“In cases where concern for the employee’s capacity is largely economic . . . it may be difficult, if not impossible, to demonstrate that mandatory retirement at a fixed age, without regard to individual capacity, may be validly imposed . . .”
– Ontario Human Rights Commission v. Etobicoke,  1 SCR 202
Generally, gone are the days when workers are forced to retire on their 65th birthdays. If Canadian courts and human rights tribunals have not roundly declared that this constitutes illegal discrimination on the basis of age, most employers have simply rescinded their mandatory retirement policies for good business reasons. They do not want to retire skilled and experienced workers, who can be hard to find or train. They know older workers are competent and loyal.
Accordingly, mandatory retirement has moved from the norm to an exception in Canada. A mandatory retirement program based primarily on saving money (for example, related to productivity), will be much harder to justify than one based on public safety where evidence shows a palpable risk of harm from failure of older employees to adequately perform. It is either prohibited entirely or permitted only if it is based on a bona fide occupational requirement (BFOR), or if accommodating an older worker is an undue hardship on the employer.
In this article, we explore when an employer can dismiss an employee, essentially on the basis of age.
Bona Fide Occupational Requirement
An exception to age discrimination is a situation where employers impose mandatory retirement under a “bona fide” retirement or pension plan. Where there is evidence that age is a relevant criterion in the performance of an employee’s necessary duties, an otherwise age-based discriminatory rule may be excused under human rights equality legislation as a BFOR.

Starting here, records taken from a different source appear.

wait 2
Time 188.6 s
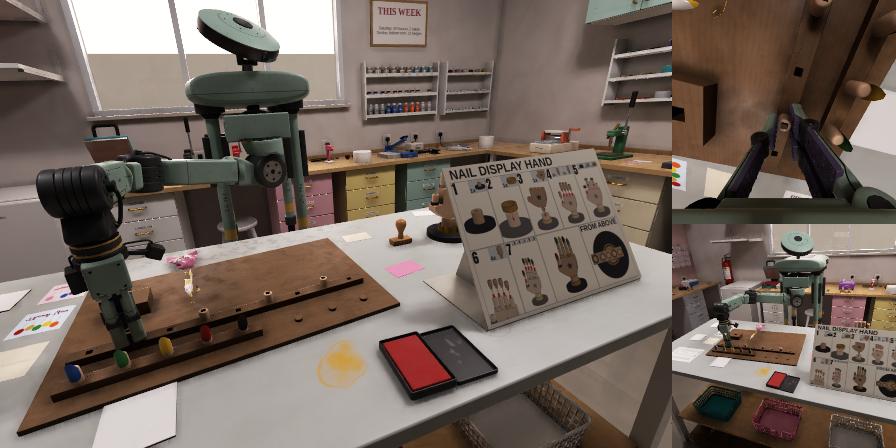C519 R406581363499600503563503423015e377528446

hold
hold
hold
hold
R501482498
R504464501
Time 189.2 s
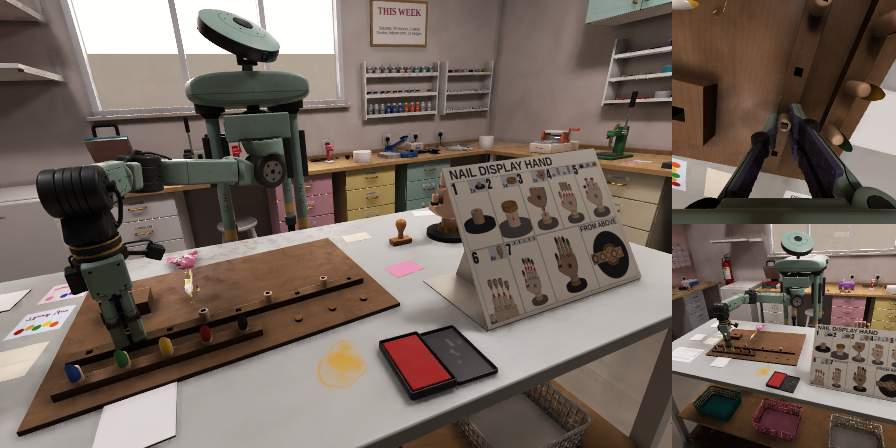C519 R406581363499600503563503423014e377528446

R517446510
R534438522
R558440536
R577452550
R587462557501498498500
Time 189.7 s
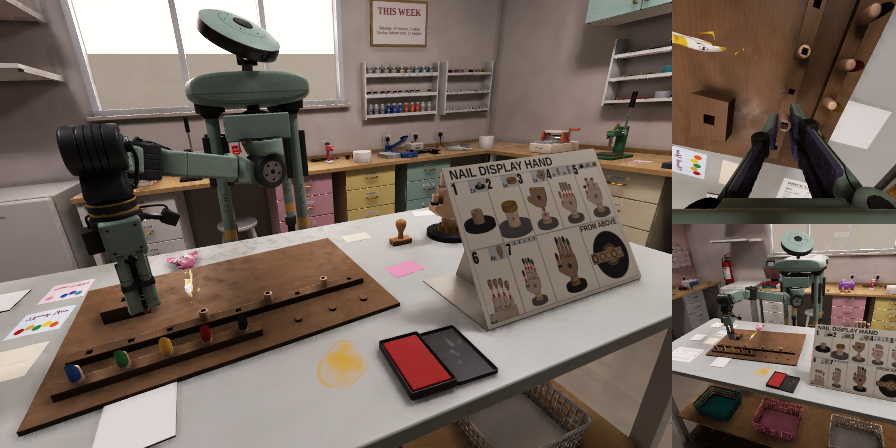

The test for a BFOR in the context of age discrimination was established in 1982 by the Supreme Court of Canada in Ontario v. Etobicoke. In that case, the complainant was a firefighter who was required to retire at age 60. The Court set out a two-part test to determine whether a mandatory retirement scheme is justifiable:
(1) Subjective component: the employer must establish that mandatory retirement was imposed honestly, in good faith, and in the belief that the limitation is in the interests of the adequate performance of the work, and not for ulterior or extraneous reasons aimed at objectives which could defeat the purpose of the [Human Rights] Code.
(2) Objective component: the employer must establish that the retirement plan is reasonably necessary to assure the efficient and economical performance of the job without endangering the employee, his fellow employees and the general public.
A mandatory retirement program based primarily on saving money (for example, related to productivity), will be much harder to justify than one based on public safety where evidence shows a palpable risk of harm from failure of older employees to adequately perform.
Ontario has enacted legislation mandating emergency firefighters to retire at age 60 unless a higher age is negotiated in a collective agreement. This legislation precludes individual firefighters from challenging mandatory retirement on the ground that age is not a BFOR.
In late 2011, the federal Parliament amended the Canadian Human Rights Act. Mandatory retirement policies are no longer allowed in federally-regulated workplaces. However, there will be some cases where mandatory retirement based on age (or, put another way, “a younger person’s performance level”) will be determined to be a bona fide occupational requirement. The BFOR defence exists in most human rights legislation across Canada and the Supreme Court of Canada has developed legal factors to apply it.
Employers must accommodate older employees up to the point of suffering undue hardship. The hardship factors for employers include: costs, safety, employee morale, interference with other employees’ rights, and disruption of collective agreements.
Air Canada’s mandatory retirement policy for pilots was litigated for years in Kelly and Vilven v. Air Canada. The case was heard three times by the Canadian Human Rights Tribunal and ruled on several times by the Federal Court. Airline pilots were automatically retired when they turned 60, in accordance with provisions of the collective agreement between their union and Air Canada. The airline argued that the standard in the industry was to retire pilots over 60 because they were ineligible for certain roles in the plane and this seriously hampered scheduling.
The Tribunal ultimately ruled in favour of Air Canada. The mandatory retirement of pilots at age 60 balanced corporate and employee interests. To abolish mandatory retirement of pilots would impose an undue hardship on Air Canada through increased operational costs, inefficiencies and challenges in scheduling pilots, as well as negative consequences for both the pilots’ pension plan and the collective bargaining agreement.
Age is never a factor at work until it is specifically a factor for a certain individual performing a certain job. Although general mandatory retirement policies prima facie violate human rights legislation, the BFOR defence can still apply to permit age discrimination in employment as well as documented cases of undue hardship to accommodate a single older worker or a class of them. The municipal firefighter and airline pilot cases described here showcase two examples of this. Although these cases show how mandatory retirement can be used, it is still rather rare that an employer may legally retire an employee at a certain age.
Interestingly, these age-related rules equally apply where minimum ages for employment can be justified.